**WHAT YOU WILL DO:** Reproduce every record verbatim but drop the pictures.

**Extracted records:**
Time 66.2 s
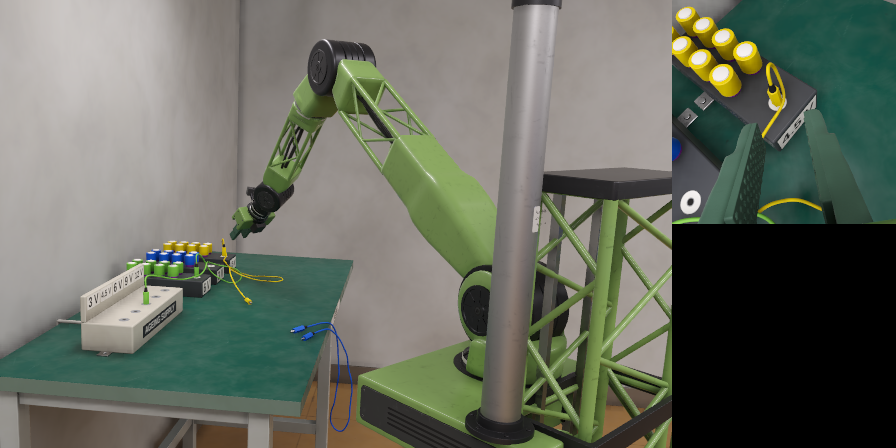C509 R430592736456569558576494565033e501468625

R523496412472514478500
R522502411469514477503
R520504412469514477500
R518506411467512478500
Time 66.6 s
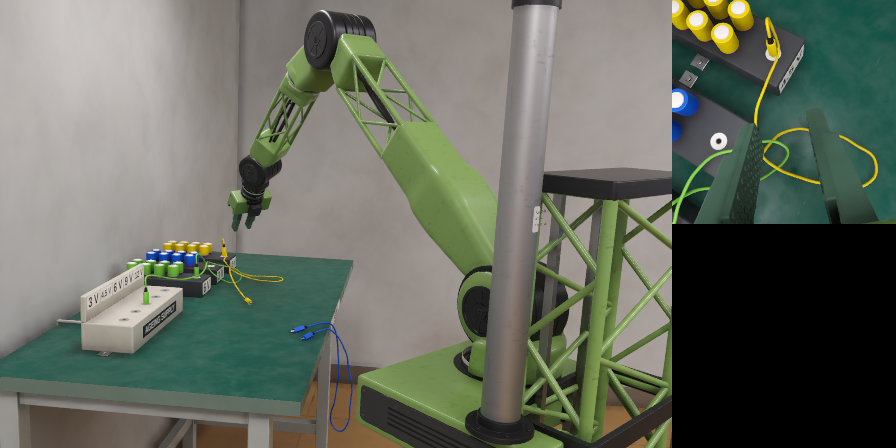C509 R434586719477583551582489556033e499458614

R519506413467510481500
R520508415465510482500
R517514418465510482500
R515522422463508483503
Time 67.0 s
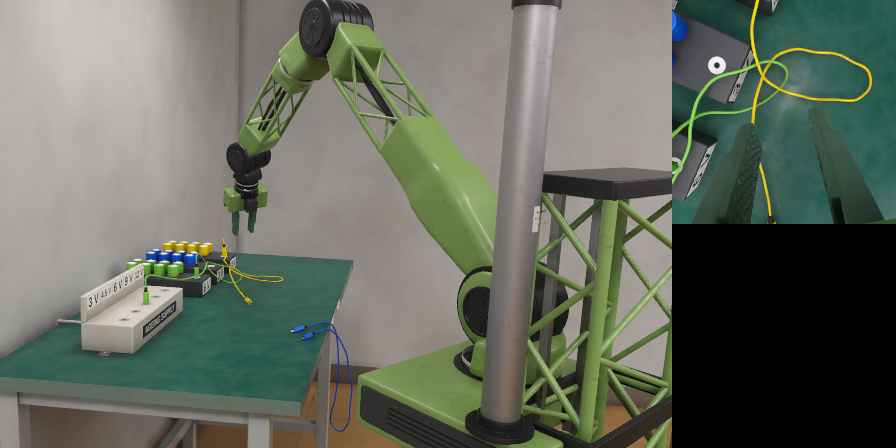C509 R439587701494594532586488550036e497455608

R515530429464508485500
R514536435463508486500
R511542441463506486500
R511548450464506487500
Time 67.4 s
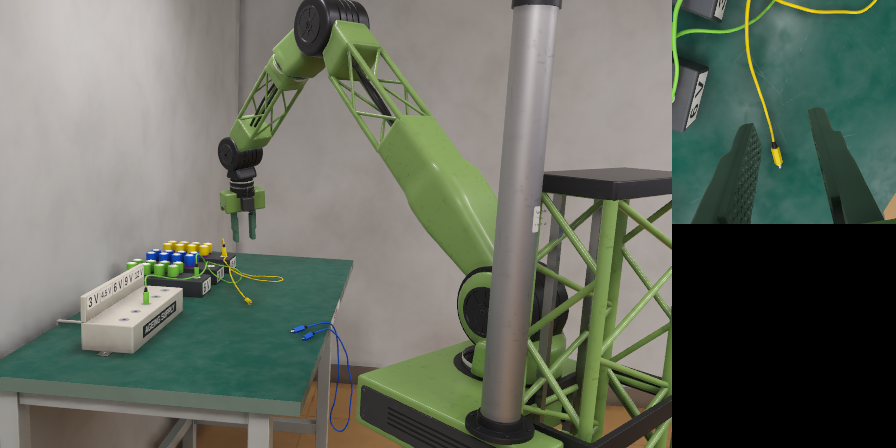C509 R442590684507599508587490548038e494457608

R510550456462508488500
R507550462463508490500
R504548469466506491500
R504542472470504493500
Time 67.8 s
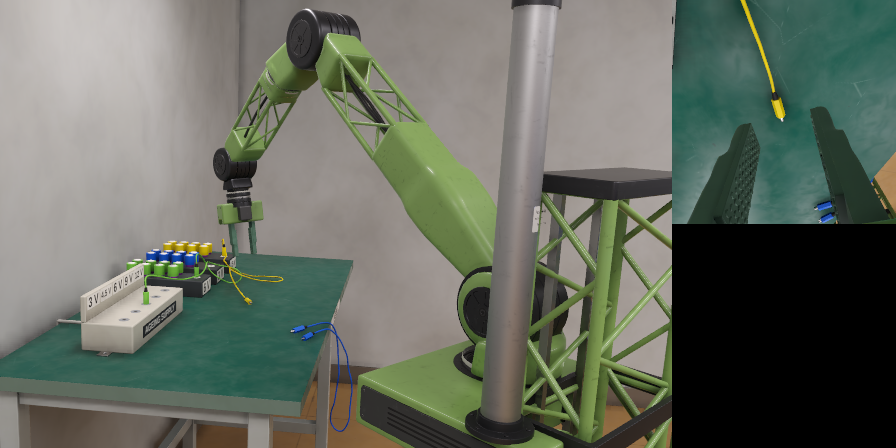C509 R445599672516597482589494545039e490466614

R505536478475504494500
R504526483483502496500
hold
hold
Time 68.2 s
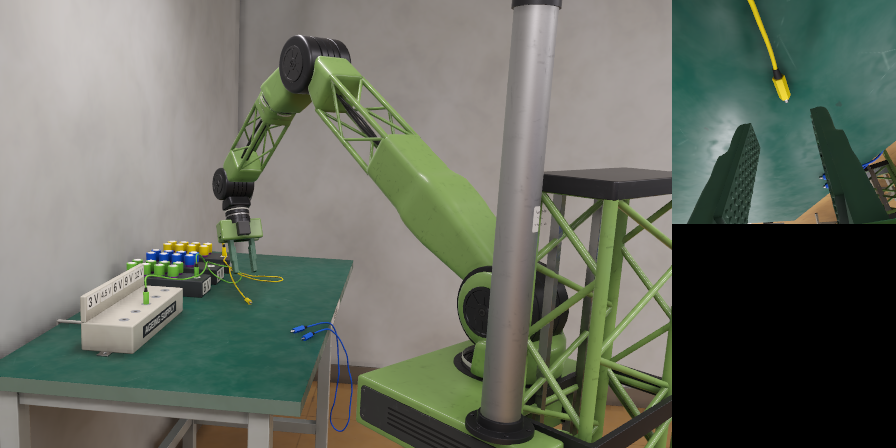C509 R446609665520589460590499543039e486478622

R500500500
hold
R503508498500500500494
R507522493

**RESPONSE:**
Time 66.2 s
C509 R430592736456569558576494565033e501468625

R523496412472514478500
R522502411469514477503
R520504412469514477500
R518506411467512478500
Time 66.6 s
C509 R434586719477583551582489556033e499458614

R519506413467510481500
R520508415465510482500
R517514418465510482500
R515522422463508483503
Time 67.0 s
C509 R439587701494594532586488550036e497455608

R515530429464508485500
R514536435463508486500
R511542441463506486500
R511548450464506487500
Time 67.4 s
C509 R442590684507599508587490548038e494457608

R510550456462508488500
R507550462463508490500
R504548469466506491500
R504542472470504493500
Time 67.8 s
C509 R445599672516597482589494545039e490466614

R505536478475504494500
R504526483483502496500
hold
hold
Time 68.2 s
C509 R446609665520589460590499543039e486478622

R500500500
hold
R503508498500500500494
R507522493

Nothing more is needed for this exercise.